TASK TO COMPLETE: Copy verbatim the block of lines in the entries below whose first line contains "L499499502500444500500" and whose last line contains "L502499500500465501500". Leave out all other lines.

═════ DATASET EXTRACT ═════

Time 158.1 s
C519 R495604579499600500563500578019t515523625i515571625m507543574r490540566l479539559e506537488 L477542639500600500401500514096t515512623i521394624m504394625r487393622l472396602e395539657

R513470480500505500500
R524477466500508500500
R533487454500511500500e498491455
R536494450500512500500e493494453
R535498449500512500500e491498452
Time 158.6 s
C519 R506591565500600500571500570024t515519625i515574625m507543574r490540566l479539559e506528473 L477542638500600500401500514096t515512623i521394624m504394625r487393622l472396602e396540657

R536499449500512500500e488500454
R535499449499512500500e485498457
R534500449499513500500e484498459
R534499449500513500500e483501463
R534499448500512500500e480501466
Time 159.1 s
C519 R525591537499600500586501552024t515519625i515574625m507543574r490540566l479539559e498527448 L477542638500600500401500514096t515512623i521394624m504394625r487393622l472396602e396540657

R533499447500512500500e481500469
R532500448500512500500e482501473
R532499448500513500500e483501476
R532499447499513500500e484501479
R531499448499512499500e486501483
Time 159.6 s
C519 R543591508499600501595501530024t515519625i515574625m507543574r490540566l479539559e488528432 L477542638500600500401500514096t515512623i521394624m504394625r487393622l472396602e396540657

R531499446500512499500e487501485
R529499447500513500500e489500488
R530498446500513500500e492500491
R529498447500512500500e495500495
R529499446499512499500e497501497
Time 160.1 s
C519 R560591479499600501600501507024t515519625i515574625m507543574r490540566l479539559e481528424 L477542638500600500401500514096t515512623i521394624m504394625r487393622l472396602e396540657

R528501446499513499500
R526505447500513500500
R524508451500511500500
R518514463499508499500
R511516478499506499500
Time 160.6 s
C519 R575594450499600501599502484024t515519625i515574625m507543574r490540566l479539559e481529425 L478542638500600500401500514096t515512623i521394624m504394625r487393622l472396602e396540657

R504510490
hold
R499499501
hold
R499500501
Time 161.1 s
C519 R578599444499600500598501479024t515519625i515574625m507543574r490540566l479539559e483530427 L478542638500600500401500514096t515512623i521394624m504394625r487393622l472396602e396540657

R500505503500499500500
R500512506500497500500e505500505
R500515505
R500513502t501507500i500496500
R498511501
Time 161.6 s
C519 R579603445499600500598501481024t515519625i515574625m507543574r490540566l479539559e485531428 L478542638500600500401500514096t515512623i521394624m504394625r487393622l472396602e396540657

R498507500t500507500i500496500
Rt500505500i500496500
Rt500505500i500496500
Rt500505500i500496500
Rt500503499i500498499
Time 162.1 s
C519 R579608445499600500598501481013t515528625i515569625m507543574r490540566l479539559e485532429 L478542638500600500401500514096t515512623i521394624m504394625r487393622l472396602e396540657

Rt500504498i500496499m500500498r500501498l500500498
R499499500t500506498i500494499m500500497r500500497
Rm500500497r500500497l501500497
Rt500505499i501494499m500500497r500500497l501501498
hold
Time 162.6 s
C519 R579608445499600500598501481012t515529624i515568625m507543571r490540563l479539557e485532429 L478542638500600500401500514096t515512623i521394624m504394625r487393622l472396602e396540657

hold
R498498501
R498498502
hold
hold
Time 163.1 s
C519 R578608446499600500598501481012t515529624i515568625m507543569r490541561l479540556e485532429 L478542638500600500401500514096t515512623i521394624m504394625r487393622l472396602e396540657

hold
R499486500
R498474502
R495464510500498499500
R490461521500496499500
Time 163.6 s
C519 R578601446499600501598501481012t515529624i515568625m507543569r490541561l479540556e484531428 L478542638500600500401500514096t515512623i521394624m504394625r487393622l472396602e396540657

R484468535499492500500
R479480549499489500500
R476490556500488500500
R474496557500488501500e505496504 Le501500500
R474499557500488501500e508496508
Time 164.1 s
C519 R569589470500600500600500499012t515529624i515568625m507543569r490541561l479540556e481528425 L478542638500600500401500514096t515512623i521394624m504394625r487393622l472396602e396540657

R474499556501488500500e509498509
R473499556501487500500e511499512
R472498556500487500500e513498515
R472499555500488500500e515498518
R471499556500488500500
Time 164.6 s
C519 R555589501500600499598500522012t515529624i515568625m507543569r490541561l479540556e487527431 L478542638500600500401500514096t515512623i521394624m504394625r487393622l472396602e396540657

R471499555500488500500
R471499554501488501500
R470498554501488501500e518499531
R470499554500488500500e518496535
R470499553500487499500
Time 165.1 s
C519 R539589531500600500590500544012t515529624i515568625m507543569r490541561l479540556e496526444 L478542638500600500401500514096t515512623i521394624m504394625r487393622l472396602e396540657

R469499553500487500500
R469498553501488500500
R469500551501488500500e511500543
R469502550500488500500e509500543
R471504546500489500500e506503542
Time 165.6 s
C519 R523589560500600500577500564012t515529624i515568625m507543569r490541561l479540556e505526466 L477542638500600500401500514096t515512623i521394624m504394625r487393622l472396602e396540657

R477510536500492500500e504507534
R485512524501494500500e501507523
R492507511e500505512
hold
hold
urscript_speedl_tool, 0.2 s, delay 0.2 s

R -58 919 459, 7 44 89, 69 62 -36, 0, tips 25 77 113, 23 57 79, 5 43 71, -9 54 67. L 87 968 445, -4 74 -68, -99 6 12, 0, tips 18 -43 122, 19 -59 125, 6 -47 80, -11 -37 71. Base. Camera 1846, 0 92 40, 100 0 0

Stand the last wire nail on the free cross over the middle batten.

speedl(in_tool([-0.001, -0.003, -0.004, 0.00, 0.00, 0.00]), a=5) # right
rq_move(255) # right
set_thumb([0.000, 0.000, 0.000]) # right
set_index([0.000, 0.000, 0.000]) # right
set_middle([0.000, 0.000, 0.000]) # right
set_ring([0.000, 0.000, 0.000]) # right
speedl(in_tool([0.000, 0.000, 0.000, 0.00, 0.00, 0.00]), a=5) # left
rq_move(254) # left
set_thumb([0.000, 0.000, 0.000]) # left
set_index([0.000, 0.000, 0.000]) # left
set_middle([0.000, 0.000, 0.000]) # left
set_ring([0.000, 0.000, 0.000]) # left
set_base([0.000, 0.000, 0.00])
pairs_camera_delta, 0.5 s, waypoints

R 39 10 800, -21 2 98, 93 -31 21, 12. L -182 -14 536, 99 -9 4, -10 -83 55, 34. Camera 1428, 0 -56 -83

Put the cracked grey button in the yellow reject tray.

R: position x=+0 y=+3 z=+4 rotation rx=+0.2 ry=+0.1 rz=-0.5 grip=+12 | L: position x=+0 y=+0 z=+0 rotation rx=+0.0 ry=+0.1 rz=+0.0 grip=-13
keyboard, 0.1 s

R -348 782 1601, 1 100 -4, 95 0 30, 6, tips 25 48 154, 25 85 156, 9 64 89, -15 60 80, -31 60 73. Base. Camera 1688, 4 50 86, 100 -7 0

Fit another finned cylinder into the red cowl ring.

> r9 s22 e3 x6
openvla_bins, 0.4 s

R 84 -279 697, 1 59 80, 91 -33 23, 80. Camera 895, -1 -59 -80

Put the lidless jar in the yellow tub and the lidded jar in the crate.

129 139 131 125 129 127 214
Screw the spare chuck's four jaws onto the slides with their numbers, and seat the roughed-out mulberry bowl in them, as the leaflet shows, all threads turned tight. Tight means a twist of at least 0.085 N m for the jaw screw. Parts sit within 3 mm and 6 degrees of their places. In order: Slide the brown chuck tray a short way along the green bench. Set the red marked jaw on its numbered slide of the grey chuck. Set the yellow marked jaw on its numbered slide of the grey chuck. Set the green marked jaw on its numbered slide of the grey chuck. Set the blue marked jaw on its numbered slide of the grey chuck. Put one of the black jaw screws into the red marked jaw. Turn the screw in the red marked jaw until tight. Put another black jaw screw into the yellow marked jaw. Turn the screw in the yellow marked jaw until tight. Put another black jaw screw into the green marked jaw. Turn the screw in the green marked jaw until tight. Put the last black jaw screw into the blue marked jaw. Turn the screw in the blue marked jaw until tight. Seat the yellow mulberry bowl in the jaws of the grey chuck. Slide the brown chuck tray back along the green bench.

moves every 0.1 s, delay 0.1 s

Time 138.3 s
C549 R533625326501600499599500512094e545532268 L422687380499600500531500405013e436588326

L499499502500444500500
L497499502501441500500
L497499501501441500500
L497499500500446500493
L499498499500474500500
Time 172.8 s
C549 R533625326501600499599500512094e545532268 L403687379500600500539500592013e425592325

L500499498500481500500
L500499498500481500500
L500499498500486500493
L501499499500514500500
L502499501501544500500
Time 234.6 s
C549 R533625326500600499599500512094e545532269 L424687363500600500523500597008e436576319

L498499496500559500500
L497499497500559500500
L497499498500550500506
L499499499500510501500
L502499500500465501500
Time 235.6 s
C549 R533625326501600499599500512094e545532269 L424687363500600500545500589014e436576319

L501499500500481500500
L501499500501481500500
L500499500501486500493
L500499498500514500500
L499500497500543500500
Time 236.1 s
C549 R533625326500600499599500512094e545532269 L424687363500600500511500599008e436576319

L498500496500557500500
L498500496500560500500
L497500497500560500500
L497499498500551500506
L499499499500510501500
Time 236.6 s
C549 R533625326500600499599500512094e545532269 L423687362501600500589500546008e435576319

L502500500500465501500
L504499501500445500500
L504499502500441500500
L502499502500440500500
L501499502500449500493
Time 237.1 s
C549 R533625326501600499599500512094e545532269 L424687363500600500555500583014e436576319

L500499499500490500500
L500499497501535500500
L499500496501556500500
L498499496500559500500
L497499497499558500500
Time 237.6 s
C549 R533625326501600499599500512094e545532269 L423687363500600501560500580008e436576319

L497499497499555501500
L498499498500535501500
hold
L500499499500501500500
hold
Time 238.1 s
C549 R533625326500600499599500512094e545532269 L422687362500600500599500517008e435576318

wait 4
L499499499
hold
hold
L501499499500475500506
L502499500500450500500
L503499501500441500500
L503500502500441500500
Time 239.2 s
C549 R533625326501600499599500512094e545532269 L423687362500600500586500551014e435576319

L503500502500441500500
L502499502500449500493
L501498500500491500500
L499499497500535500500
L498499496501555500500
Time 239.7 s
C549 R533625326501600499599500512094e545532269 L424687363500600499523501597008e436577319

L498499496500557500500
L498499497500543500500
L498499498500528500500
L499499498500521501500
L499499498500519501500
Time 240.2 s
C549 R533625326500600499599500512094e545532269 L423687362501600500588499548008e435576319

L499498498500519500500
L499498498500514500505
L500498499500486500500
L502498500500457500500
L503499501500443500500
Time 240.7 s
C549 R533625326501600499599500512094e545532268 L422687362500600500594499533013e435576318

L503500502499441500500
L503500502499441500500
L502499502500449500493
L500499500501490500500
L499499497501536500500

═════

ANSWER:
L499499502500444500500
L497499502501441500500
L497499501501441500500
L497499500500446500493
L499498499500474500500
Time 172.8 s
C549 R533625326501600499599500512094e545532268 L403687379500600500539500592013e425592325

L500499498500481500500
L500499498500481500500
L500499498500486500493
L501499499500514500500
L502499501501544500500
Time 234.6 s
C549 R533625326500600499599500512094e545532269 L424687363500600500523500597008e436576319

L498499496500559500500
L497499497500559500500
L497499498500550500506
L499499499500510501500
L502499500500465501500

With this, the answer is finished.